The fingers dug into his shoulder. He expected rebuke when he looked up. But the old man unveiled to him, showing his naked face, and there was no anger there. “I thought you would say so,” Eddan said, which was incredible, for he had not known himself: it was impulse. But the old man knew him that well. “Do as you think right,” Eddan said further. “Stay. I will not forbid you.”
And the old man rose and ordered the others, who moved about their separate tasks. One brought the vessels of ritual, given by the Sen, that were for burying, and set them at Medai’s feet; Pasev brought water; and Dahacha, cloths for washing; and Palazi filled the lamps for the long vigil; and Debas whistled softly to the dusei and took them from the outer hall, herding them away into the tower of the Kel so that they should not disturb the solemnities. In the midst of the activity Niun sat, conscious finally that he had torn his robe in his haste for descending from the hills, and that he was dusty and his hands were foul with dirt. Feet pattered about him. Sirain came, half-blind Sirain, and gave him a damp cloth, and Niun unveiled and washed his face and veiled again, grateful for his thoughtfulness. Liran brought a robe for him, and he changed his siga in the very Shrine, for it was not respect to sit the watch in disorder. H
e sat down again, and began to be calmer at their quiet, efficient ministering.
Then at Eddan’s whispered word, they began to take the ugly white shroud from Medai, and patiently, patiently the fingers of one and the other of them tore the webbing that was as close-spun as a cocoon and well-nigh impenetrable—like cho-silk it was, having to be unraveled with the fingers. But Pasev knew to touch the regul fiber with a burning wick, and so to part the strange web. The material burned sullenly, but it gave way, shedding its chemical smell into sickening union with the incense that lowered overhead.
It was something on which they all silently agreed, that they would not give to burial a kel’en in a regul shroud, whatever the inconvenience; and gradually they recovered Medai from the web, a face that they remembered, a countenance, still and pale. The body was small and thin in death, pitifully so; it weighed very little, and Medai had been a strong man. The honors that they found laced to his belts were many, and the seta’al were weathered to pale blue on his face. He had been a handsome youth, had Medai s’Intel, full of the life and the hope of the edun in brighter days. Even now he was very fine to see. The only marring of him was the blood that stained the fiber under his central ribs, where he had dealt himself his death wound.
Suicide.
Niun worked, not looking at Medai’s face, trying not to think what his hands did, lest they tremble and betray him. He was trying to remember better days, could not. He knew Medai too well. His cousin was in his dying as he had been in life: selfish, arrogant to match regul arrogance, and stubborn with it all. It was wrong to hold anger with the dead, impious. But in the end Medai had been as useless to his kinfolk as he had always been. Medai had lived for himself and died for his own reasons, nothing regarding what others might need of him; and there was precious little honor for a cold corpse, whatever the high traditions of the Kel.

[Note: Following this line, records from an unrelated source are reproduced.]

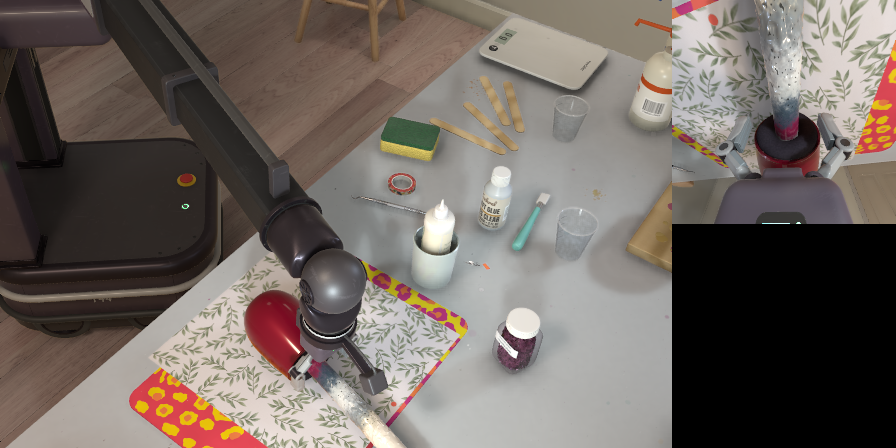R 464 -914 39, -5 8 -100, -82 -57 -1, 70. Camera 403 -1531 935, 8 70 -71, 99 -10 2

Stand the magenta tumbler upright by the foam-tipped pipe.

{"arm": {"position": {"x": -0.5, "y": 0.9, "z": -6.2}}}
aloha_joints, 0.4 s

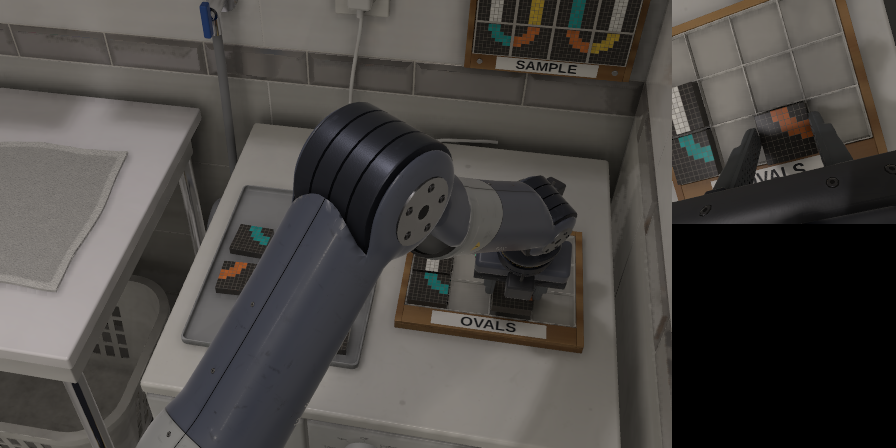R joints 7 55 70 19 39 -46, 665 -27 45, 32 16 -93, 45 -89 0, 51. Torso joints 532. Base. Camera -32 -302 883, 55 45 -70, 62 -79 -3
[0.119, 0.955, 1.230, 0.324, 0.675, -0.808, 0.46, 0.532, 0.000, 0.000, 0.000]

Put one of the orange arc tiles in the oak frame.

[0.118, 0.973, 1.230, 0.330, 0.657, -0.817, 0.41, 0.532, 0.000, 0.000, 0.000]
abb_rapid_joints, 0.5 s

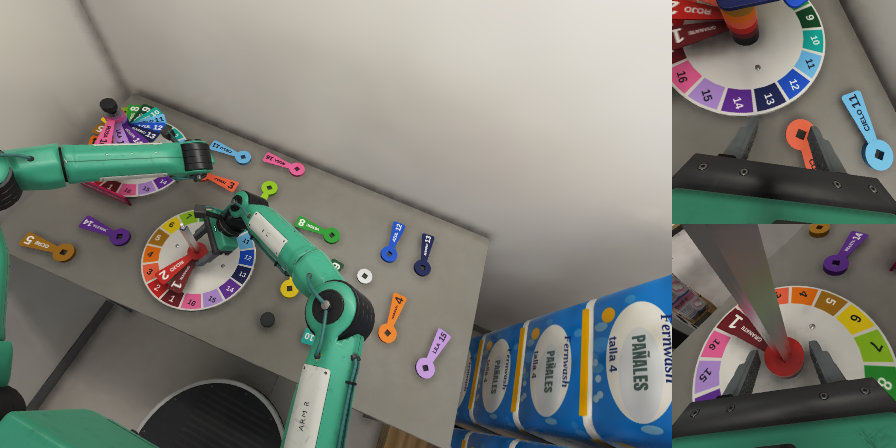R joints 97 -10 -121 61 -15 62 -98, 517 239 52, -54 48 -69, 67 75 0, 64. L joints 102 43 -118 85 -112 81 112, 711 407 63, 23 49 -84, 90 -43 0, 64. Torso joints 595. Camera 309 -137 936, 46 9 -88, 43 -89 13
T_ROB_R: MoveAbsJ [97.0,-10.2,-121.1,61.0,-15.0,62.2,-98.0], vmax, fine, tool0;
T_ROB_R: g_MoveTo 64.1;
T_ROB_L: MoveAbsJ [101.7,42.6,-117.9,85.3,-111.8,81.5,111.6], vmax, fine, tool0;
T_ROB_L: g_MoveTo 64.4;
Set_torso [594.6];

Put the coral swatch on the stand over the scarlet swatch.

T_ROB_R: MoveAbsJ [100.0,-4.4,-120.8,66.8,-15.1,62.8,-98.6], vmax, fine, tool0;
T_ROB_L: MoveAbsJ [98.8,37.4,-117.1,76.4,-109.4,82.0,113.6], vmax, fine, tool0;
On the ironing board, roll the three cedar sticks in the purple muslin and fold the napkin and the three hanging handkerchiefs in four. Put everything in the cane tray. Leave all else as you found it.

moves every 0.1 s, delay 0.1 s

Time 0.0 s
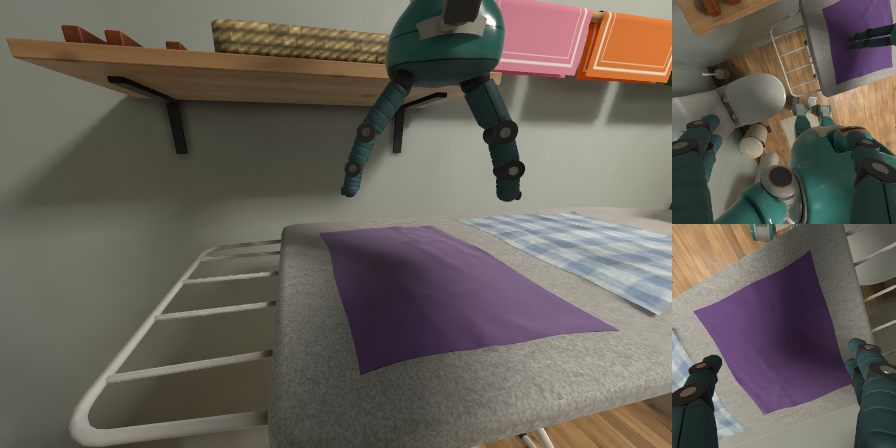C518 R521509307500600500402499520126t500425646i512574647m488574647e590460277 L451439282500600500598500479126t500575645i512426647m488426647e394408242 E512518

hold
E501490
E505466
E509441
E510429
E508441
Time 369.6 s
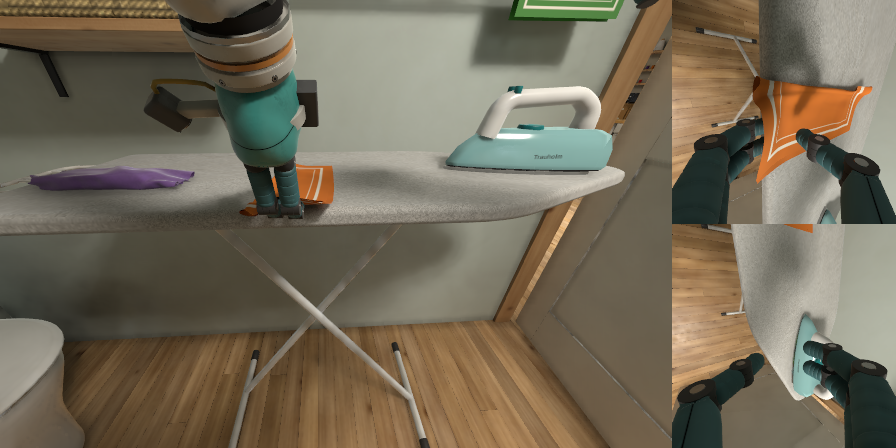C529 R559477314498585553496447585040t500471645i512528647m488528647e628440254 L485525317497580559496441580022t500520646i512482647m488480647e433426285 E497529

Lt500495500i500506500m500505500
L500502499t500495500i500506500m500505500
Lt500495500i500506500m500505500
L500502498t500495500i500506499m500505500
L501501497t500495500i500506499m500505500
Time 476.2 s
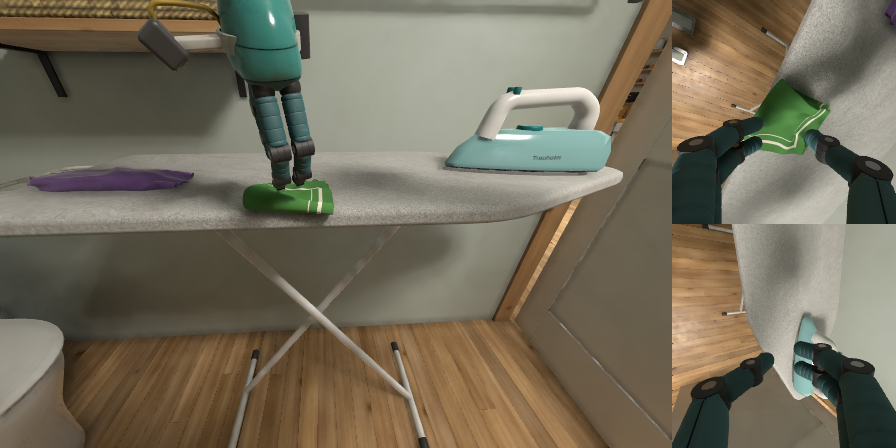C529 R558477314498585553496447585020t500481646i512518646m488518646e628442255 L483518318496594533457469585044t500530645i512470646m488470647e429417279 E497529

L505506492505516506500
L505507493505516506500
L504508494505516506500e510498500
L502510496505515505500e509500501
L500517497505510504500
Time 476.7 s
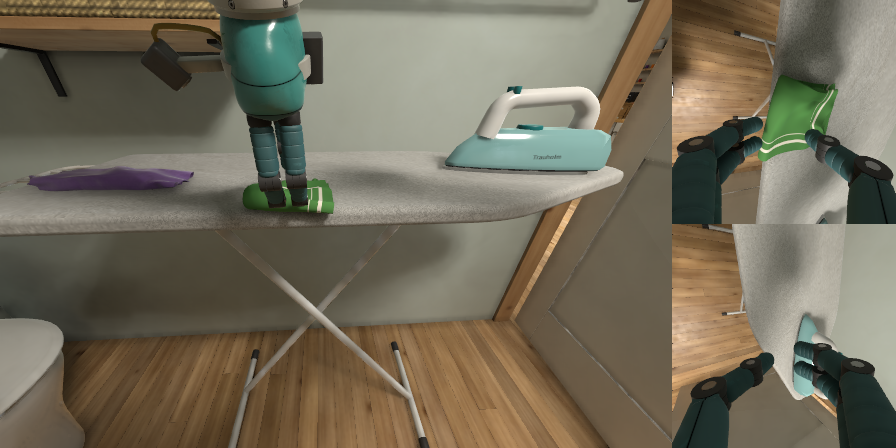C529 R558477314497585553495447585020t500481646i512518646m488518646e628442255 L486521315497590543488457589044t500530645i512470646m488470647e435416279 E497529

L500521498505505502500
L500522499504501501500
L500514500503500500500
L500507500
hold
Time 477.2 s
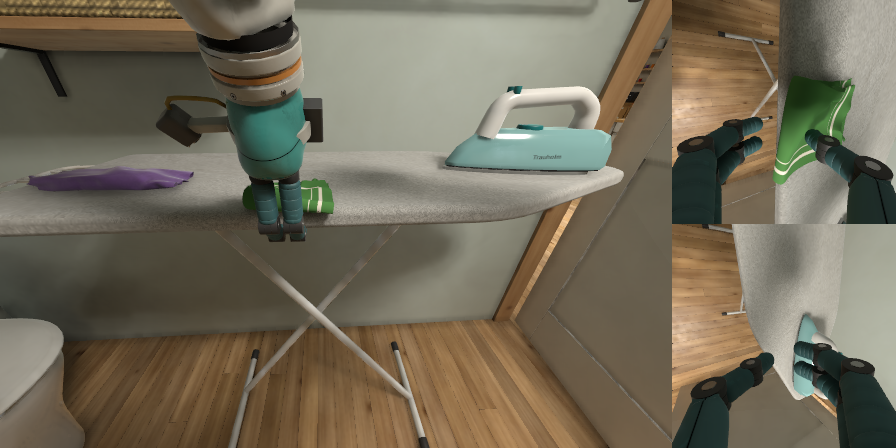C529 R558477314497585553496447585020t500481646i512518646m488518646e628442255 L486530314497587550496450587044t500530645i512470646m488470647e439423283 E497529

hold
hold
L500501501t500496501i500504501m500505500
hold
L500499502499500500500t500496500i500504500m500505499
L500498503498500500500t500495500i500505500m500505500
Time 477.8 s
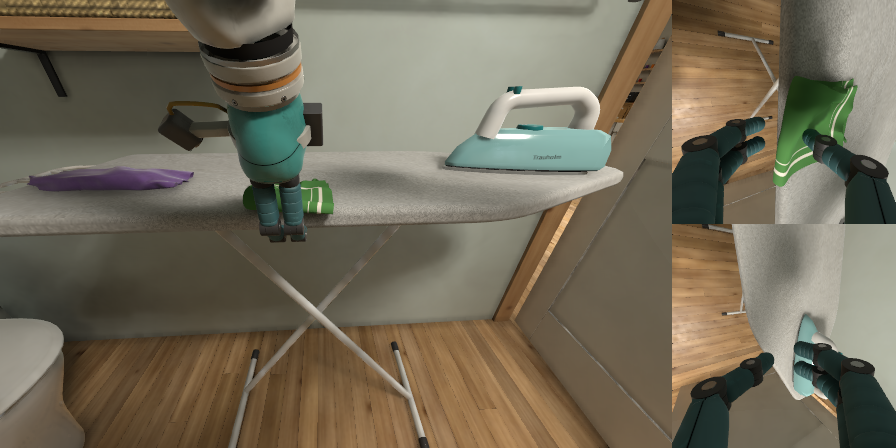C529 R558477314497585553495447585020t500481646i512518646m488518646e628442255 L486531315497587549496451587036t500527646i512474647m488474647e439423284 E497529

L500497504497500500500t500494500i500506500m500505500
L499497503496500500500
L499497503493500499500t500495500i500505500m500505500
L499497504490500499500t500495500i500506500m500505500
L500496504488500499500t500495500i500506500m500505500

They had parted in anger. He remembered, each day of his life for six years he had remembered, and he knew why the she’pan had wanted him upstairs, and what was surely in the minds of his brother kel’ein who sat with him. There had been a quarrel, the av’ein-kel, the long blades drawn; it had been his own fault, drawing first, in the Shrine hall, outside. It was the day that Medai had laid hand on Melein.